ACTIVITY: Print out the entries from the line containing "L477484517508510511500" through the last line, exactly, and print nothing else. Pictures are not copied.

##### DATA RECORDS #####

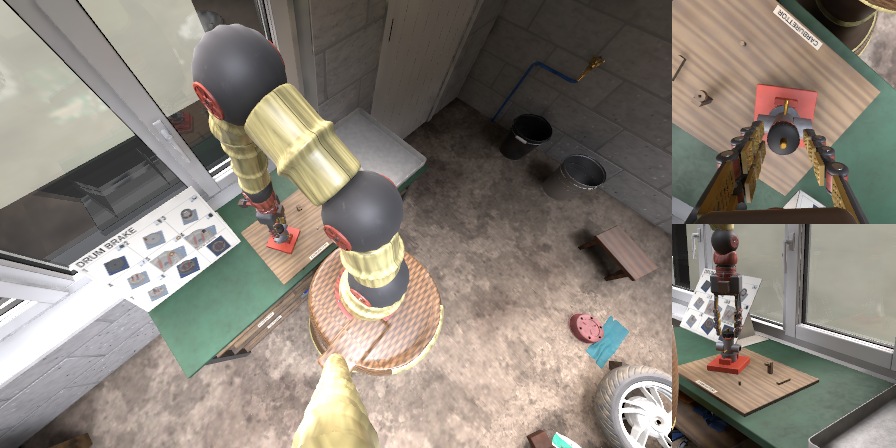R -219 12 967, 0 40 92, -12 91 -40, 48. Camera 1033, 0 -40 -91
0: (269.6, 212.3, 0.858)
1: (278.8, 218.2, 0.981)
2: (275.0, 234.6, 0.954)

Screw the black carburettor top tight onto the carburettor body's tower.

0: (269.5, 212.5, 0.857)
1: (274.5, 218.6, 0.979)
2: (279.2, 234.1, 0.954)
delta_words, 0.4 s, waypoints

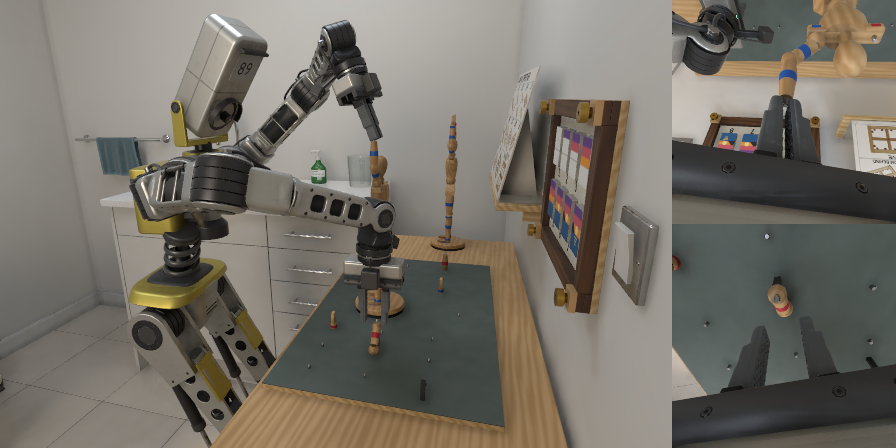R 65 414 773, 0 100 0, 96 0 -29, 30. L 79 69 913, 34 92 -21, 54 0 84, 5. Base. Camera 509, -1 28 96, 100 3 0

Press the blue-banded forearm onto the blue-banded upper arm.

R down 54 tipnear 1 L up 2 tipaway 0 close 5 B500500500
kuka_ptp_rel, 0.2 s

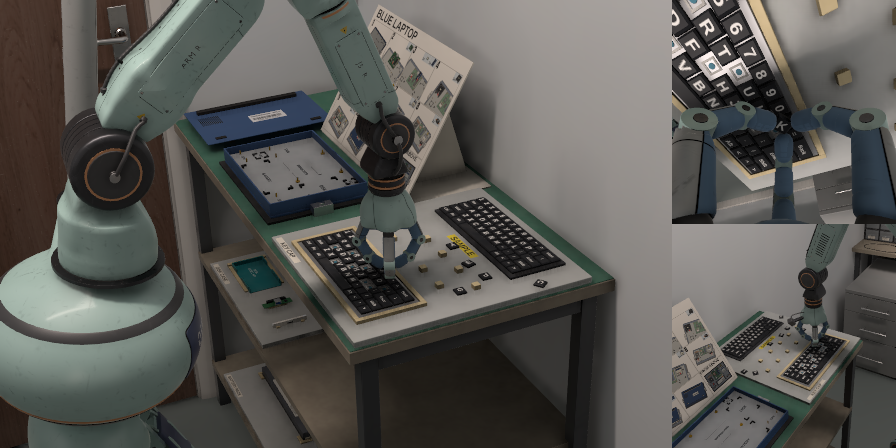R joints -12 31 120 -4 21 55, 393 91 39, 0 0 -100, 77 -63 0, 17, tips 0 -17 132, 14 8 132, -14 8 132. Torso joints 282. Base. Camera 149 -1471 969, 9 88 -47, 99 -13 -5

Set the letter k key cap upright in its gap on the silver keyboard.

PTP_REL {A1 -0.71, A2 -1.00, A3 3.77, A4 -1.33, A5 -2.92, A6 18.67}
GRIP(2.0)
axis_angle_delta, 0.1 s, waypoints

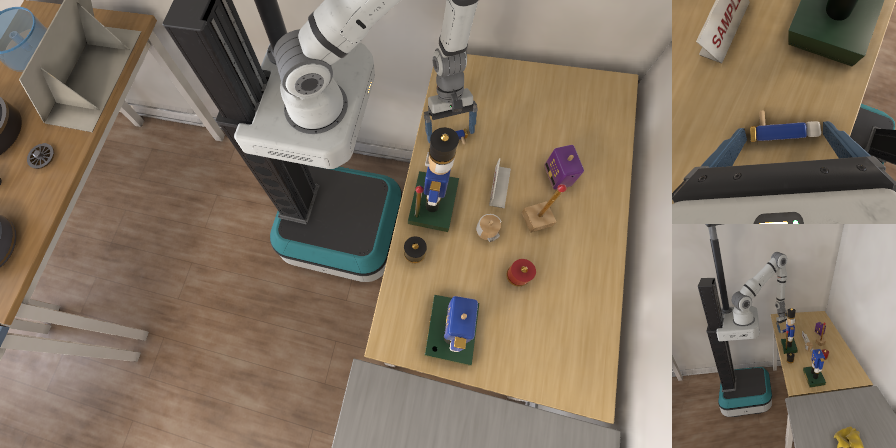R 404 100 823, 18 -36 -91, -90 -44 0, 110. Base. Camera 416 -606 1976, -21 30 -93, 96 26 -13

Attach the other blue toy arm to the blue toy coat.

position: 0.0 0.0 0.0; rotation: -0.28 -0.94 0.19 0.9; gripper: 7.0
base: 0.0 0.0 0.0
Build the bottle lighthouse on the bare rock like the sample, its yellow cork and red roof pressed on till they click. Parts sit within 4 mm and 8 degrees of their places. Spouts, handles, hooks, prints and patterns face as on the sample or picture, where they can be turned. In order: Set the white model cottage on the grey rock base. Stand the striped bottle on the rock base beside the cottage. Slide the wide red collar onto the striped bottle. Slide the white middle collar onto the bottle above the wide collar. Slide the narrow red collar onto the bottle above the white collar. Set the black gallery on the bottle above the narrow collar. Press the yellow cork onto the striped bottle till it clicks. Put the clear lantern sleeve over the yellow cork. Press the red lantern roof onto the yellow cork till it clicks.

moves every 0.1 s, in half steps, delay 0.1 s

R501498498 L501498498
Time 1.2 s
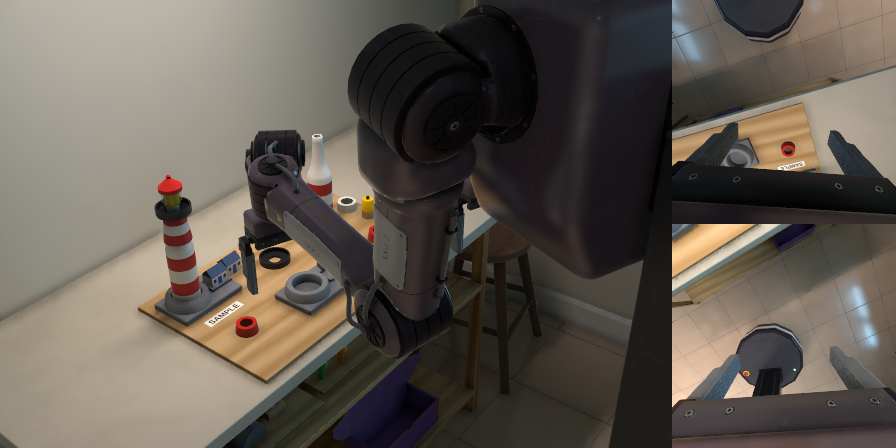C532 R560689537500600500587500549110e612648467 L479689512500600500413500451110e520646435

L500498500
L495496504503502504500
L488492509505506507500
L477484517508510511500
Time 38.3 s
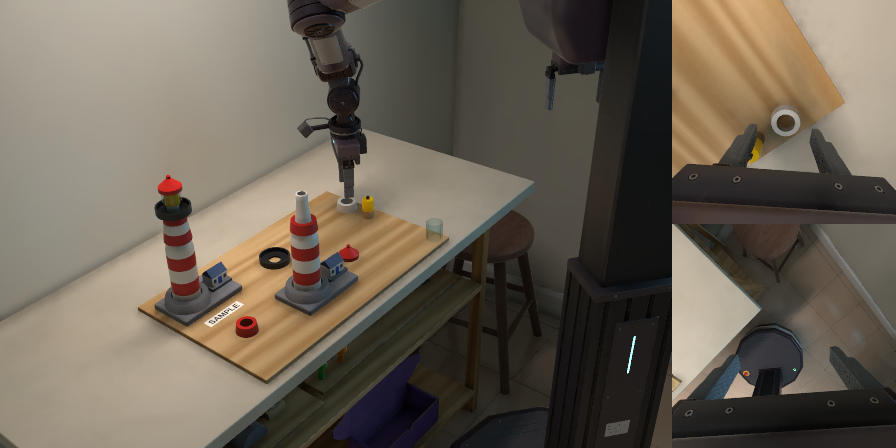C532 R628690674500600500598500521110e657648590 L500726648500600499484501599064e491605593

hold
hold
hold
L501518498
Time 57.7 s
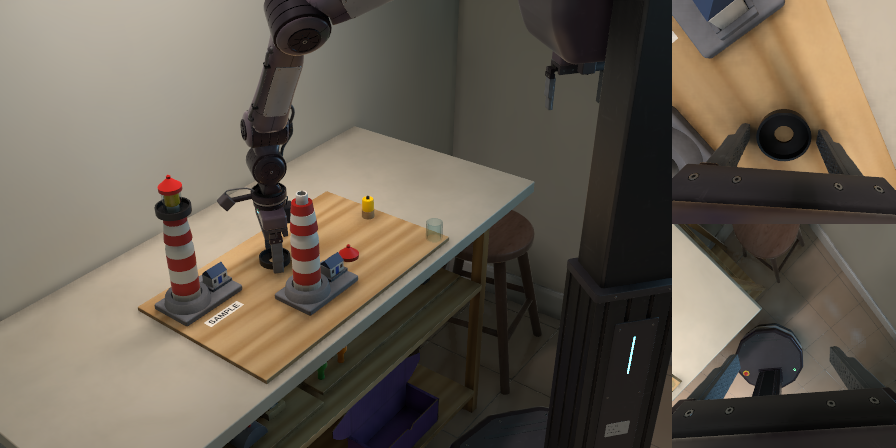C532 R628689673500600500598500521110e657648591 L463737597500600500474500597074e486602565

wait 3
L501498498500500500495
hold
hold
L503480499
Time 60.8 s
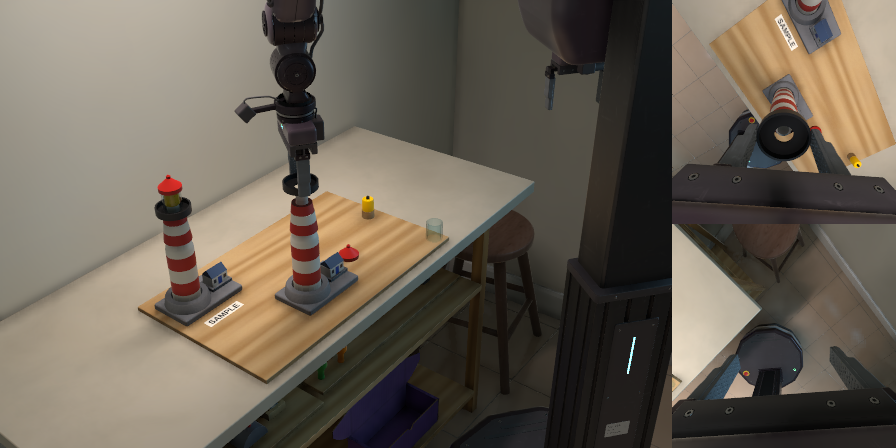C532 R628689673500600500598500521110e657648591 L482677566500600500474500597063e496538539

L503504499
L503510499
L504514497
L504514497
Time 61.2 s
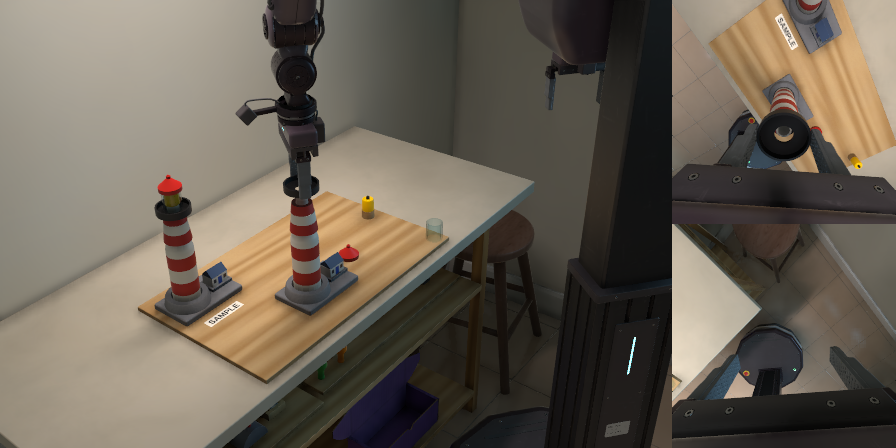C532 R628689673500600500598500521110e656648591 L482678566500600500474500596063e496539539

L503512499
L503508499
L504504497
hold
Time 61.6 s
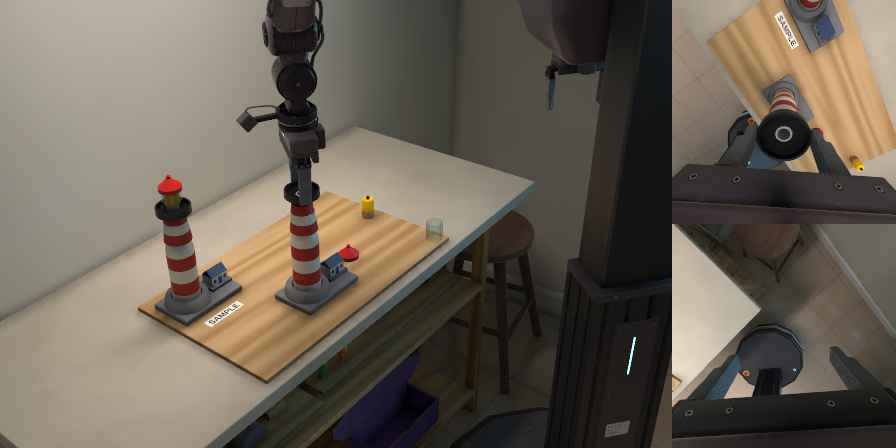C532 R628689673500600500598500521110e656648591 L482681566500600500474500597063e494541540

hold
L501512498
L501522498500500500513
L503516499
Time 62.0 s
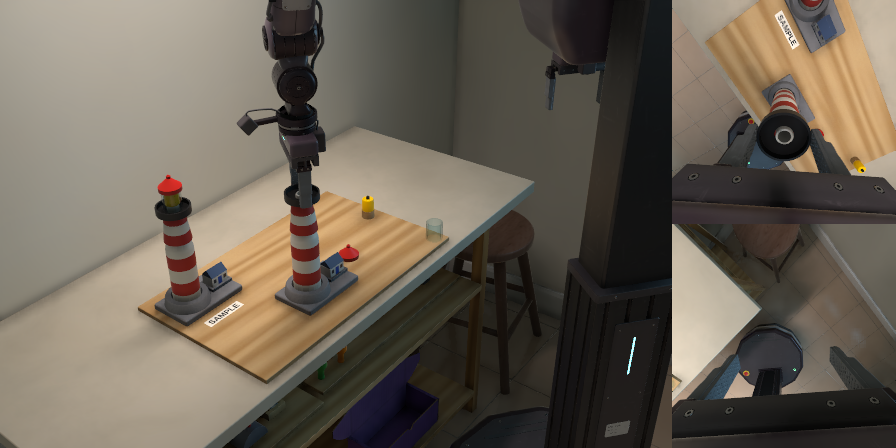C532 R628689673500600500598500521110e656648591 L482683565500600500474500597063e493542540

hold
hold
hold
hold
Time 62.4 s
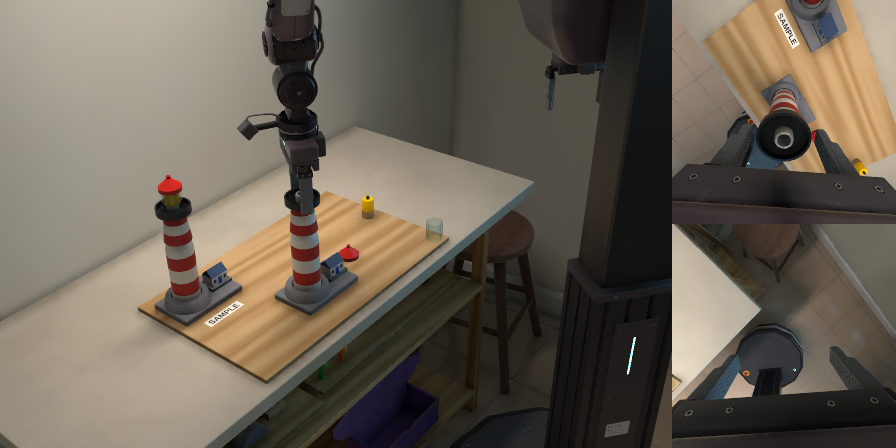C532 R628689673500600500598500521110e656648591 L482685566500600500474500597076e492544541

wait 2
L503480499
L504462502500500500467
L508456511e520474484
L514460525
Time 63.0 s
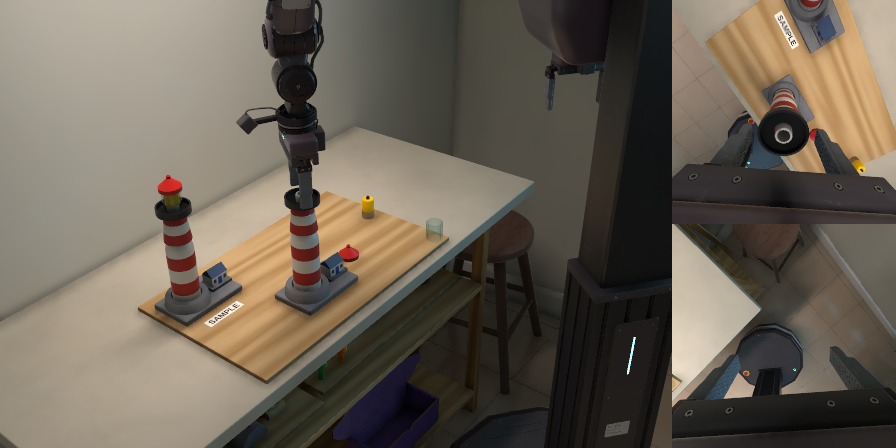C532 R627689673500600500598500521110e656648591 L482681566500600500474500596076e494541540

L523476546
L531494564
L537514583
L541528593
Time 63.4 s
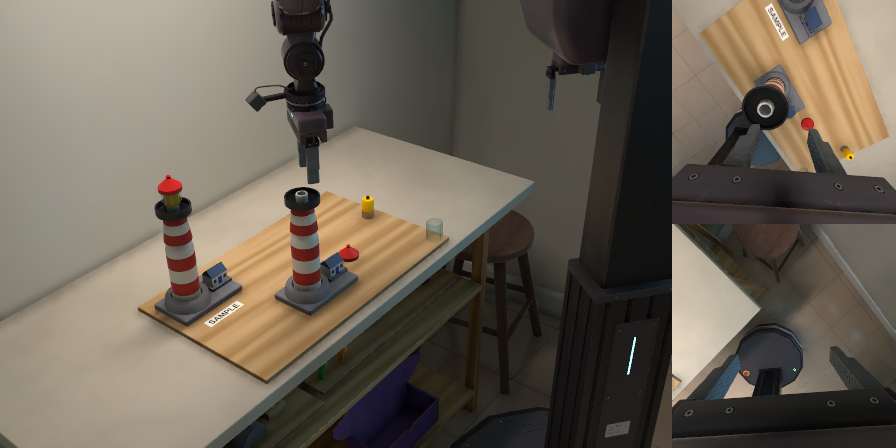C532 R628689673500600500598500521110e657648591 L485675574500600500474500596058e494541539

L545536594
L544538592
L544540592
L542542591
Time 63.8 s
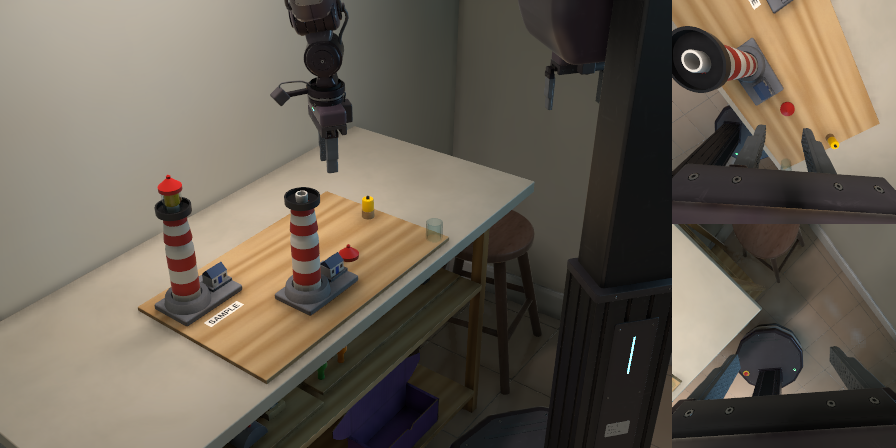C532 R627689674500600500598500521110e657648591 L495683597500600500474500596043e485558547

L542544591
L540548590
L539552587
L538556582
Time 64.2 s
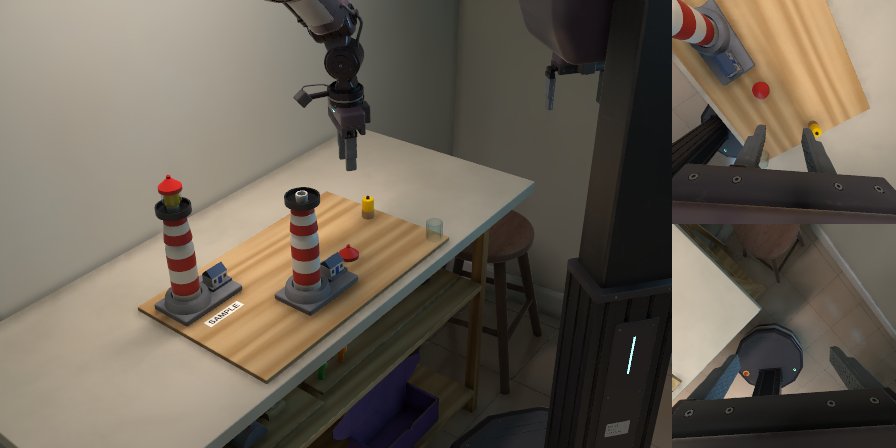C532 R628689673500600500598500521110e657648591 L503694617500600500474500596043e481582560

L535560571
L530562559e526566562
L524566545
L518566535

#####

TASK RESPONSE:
L477484517508510511500
Time 38.3 s
C532 R628690674500600500598500521110e657648590 L500726648500600499484501599064e491605593

hold
hold
hold
L501518498
Time 57.7 s
C532 R628689673500600500598500521110e657648591 L463737597500600500474500597074e486602565

wait 3
L501498498500500500495
hold
hold
L503480499
Time 60.8 s
C532 R628689673500600500598500521110e657648591 L482677566500600500474500597063e496538539

L503504499
L503510499
L504514497
L504514497
Time 61.2 s
C532 R628689673500600500598500521110e656648591 L482678566500600500474500596063e496539539

L503512499
L503508499
L504504497
hold
Time 61.6 s
C532 R628689673500600500598500521110e656648591 L482681566500600500474500597063e494541540

hold
L501512498
L501522498500500500513
L503516499
Time 62.0 s
C532 R628689673500600500598500521110e656648591 L482683565500600500474500597063e493542540

hold
hold
hold
hold
Time 62.4 s
C532 R628689673500600500598500521110e656648591 L482685566500600500474500597076e492544541

wait 2
L503480499
L504462502500500500467
L508456511e520474484
L514460525
Time 63.0 s
C532 R627689673500600500598500521110e656648591 L482681566500600500474500596076e494541540

L523476546
L531494564
L537514583
L541528593
Time 63.4 s
C532 R628689673500600500598500521110e657648591 L485675574500600500474500596058e494541539

L545536594
L544538592
L544540592
L542542591
Time 63.8 s
C532 R627689674500600500598500521110e657648591 L495683597500600500474500596043e485558547

L542544591
L540548590
L539552587
L538556582
Time 64.2 s
C532 R628689673500600500598500521110e657648591 L503694617500600500474500596043e481582560

L535560571
L530562559e526566562
L524566545
L518566535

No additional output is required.